Afin de donner un aperçu de la forme de cet ouvrage je prendrai comme exemple le chapitre sur le cirque, cher au cœur de Michel Soulé. Celui-ci s’intitule : « Œdipe au cirque ». Sujet d’une conférence à la S.P.P. en mars 1979. Il y étudie : « L’Auguste et le Clown blanc » plus particulièrement, mais avant cela il situe le cadre et en profite pour mettre en lumière les enjeux de la mise en scène du cirque pour l’enfant et les correspondances qu’il y trouve avec son monde interne. Pour M. Soulé, le travail du clown est une « co-création » entre le ou les acteurs et les enfants. L’aire de jeu, véritable aire intermédiaire permet la projection des conflits de l’enfant, on peut dire des gros mots, les animaux sauvages sont domptés (« Thème symbolique de ses phobies vespérales »), ils font leurs déjections au milieu de la piste sous le regard de tous… La femme phallique grimpe à une corde raide qu’elle tient entre ses jambes… Bref, M. Soulé nous donne ainsi mille exemples de cette expression libérée des fantasmes et conflits de l’enfant. Puis tout aussi sérieusement il aborde l’aspect transgénérationnel de ce spectacle où toutes ces choses se passent sous le regard ravi et complice des parents et grands parents.

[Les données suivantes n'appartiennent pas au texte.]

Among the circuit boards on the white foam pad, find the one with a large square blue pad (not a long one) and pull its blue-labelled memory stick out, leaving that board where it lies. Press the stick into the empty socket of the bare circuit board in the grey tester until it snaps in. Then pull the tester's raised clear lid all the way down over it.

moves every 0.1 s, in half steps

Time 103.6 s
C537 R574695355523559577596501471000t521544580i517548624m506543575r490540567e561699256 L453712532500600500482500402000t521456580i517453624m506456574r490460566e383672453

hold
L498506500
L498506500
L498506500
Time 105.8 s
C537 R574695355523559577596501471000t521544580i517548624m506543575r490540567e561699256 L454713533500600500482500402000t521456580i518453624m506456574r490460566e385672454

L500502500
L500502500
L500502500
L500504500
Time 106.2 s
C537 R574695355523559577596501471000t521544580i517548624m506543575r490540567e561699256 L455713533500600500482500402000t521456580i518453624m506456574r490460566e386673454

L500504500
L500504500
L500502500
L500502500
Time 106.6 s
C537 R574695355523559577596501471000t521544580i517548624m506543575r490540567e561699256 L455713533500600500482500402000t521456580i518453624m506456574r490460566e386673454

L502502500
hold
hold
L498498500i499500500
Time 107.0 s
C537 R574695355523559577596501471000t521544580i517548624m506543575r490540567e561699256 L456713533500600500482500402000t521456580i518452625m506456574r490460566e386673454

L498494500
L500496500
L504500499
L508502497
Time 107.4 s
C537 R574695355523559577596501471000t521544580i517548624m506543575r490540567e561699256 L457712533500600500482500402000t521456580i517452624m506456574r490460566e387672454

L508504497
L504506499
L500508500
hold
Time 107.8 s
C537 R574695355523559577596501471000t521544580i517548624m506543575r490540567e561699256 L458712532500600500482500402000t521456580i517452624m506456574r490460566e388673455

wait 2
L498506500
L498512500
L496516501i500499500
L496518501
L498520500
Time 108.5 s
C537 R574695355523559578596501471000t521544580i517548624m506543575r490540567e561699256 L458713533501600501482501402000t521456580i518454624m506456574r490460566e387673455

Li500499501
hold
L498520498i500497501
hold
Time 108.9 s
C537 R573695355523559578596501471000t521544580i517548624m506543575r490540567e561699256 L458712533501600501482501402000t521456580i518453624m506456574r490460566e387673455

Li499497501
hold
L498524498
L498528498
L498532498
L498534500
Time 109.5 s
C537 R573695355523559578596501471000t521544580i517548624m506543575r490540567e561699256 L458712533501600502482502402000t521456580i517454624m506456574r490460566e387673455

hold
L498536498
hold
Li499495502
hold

Il en vient ensuite à une étude beaucoup plus affinée de l’Auguste, c’est un personnage complexe qu’il nous présente ! Celui-ci est un enfant un peu grand, fixé à un stade antérieur au sien : « Tant par le choix des objets libidinaux que par ses modes de gratification ou de défense pour écarter l’angoisse ». Il a gardé les théories sexuelles infantiles (on lui tape dans le dos, il sort un œuf de sa bouche !) Il n’a pas dépassé la pensée magique. Son analité est flagrante (on pourrait penser qu’il a fait une selle dans son pantalon large !), nous fait remarquer l’auteur ! Qui poursuit en évoquant la mère « bafouée » par l’Auguste déguisé en tutu avec des jambes poilues ou avec une robe à falbalas et un grand chapeau, de gros seins et des fesses volumineuses, montrant ainsi les émois non maîtrisés nous dit encore M. Soulé, attaqués et déniés par le comique. Et celui-ci de conclure : « En somme, l’Auguste montre qu’il n’a rien refoulé, qu’il ne maîtrise pas le processus des sublimations et n’accède pas à la pensée symbolique. Au passage, M. Soulé fait des liens avec la théorie freudienne et pose des éléments diagnostiques de psychiatrie infantile. Il termine le chapitre par un exemple clinique, comme il le fait tout au long de l’ouvrage.
Ceci n’est qu’un exemple de la richesse avec laquelle les thèmes sont abordés ; l’humour et la vitalité qui émanent de ces textes ne cèdent en rien au sérieux avec lequel l’enseignement de la psychiatrie infantile traverse ce livre étonnant. En précurseur reconnu sur le sujet, M. Soulé nous fait part aussi de son travail sur les questions actuelles concernant le fœtus et tous les modes de procréation assistée.